John Low

Personal information
- Full name: John Hamilton Low
- Date of birth: 29 October 1874
- Place of birth: Dundee, Scotland
- Position: Wing half

Senior career*
- Years: Team / Apps / (Gls)
- 1895–1899: Dundee / 2 / (0)
- 1899–1900: Brighton United
- 1900–1901: Bolton Wanderers / 1 / (0)
- Total:  / 3 / (0)

= John Low (footballer) =

Scottish footballer

John Hamilton Low (29 October 1874 – ?) was a Scottish footballer who played in the Football League for Bolton Wanderers.
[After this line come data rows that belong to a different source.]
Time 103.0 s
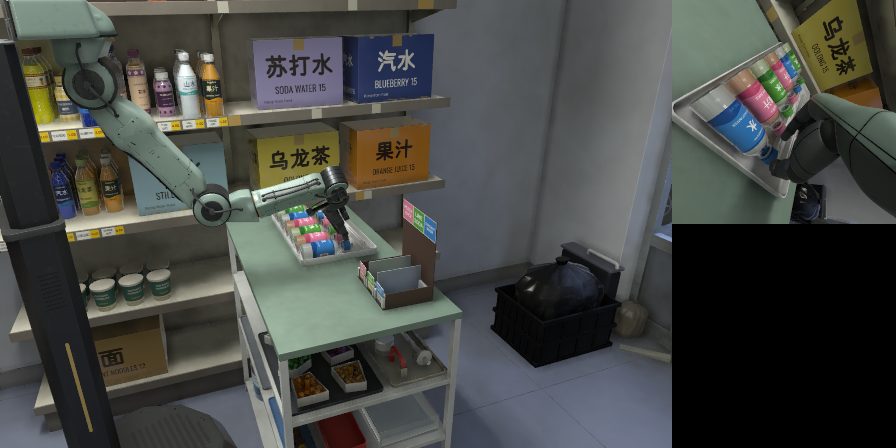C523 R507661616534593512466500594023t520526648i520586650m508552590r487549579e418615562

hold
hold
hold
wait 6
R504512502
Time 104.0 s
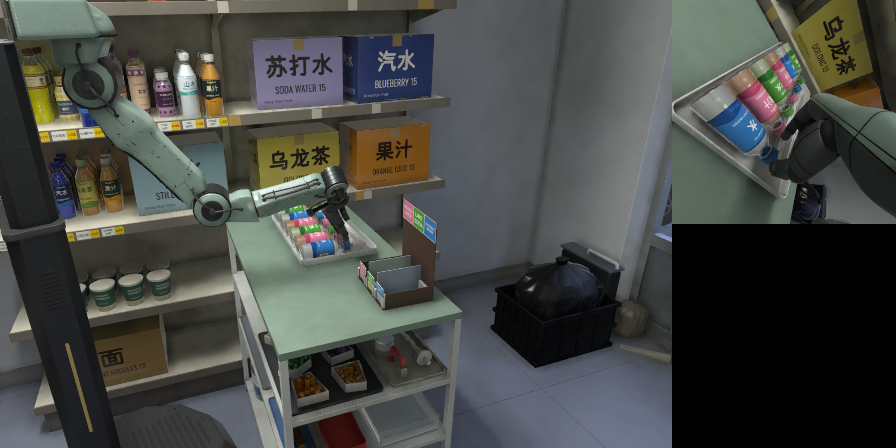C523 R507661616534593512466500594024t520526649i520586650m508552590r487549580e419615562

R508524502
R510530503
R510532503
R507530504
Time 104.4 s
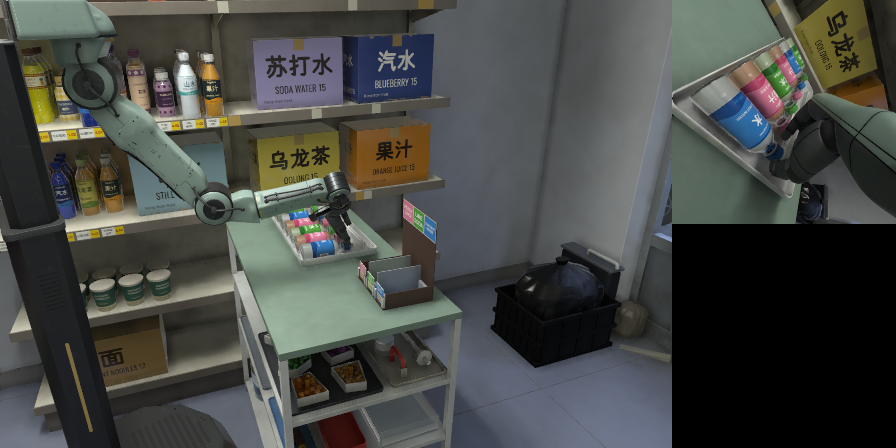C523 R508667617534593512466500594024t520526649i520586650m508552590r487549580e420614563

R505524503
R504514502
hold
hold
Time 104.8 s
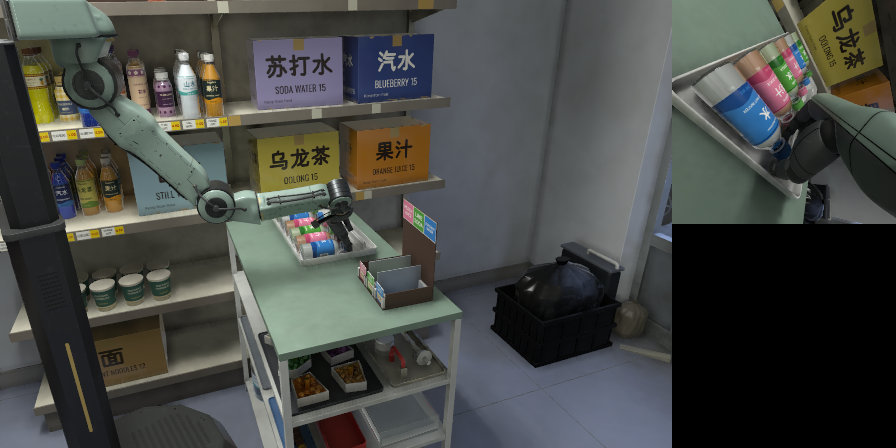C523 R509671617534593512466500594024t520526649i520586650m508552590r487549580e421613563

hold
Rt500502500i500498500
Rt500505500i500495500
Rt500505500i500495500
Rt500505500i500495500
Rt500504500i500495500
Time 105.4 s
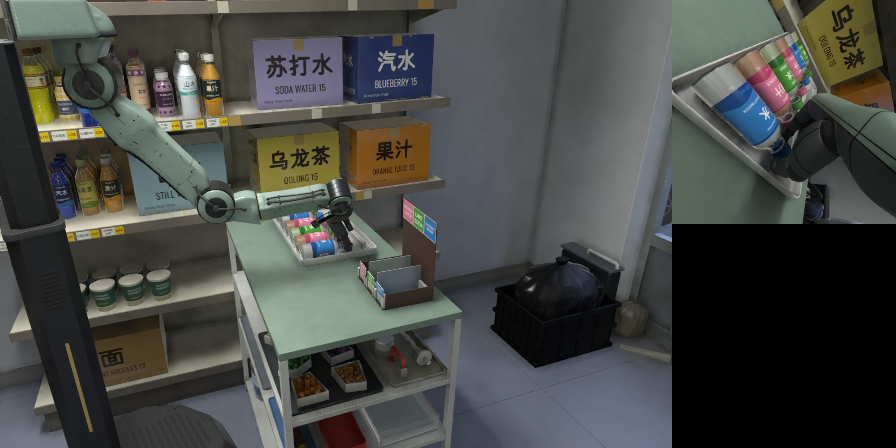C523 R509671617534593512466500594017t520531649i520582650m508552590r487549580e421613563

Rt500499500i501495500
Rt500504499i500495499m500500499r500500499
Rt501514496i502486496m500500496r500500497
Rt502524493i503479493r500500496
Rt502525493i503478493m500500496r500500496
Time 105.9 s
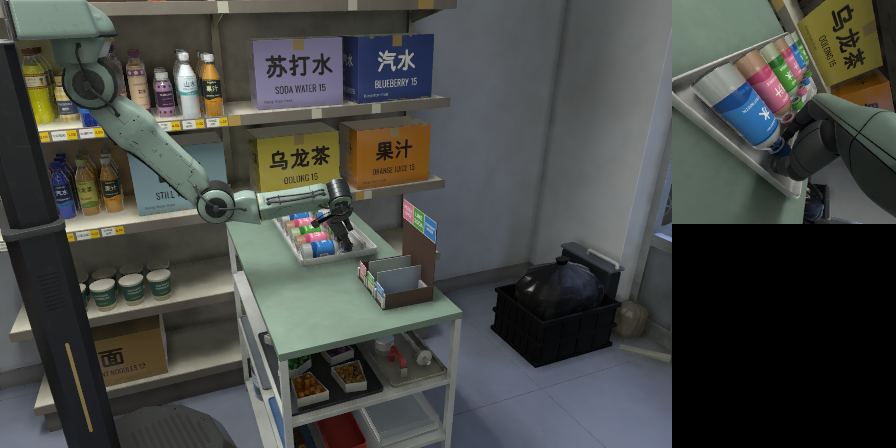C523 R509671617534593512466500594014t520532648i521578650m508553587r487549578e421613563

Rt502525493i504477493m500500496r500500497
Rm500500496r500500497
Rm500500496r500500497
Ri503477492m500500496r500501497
He had moved south from Scottish club Dundee with teammate Jock Malloch, but their first club Brighton United had financial difficulties and the two men went their separate ways.

John Hamilton Low (29 October 1874 – ?) was a Scottish footballer who played as a wing half in the English Football League for Bolton Wanderers.

== Career ==
Low began his career in his native Scotland with Dundee, making two appearances over four seasons. In 1899, he moved to England alongside teammate Jock Malloch to join Brighton United of the Southern Football League. However, the club soon suffered from severe financial difficulties and folded in 1900.

Following the collapse of Brighton United, Low joined Bolton Wanderers. He made one appearance in the English Football League First Division during the 1900–01 season before leaving the club.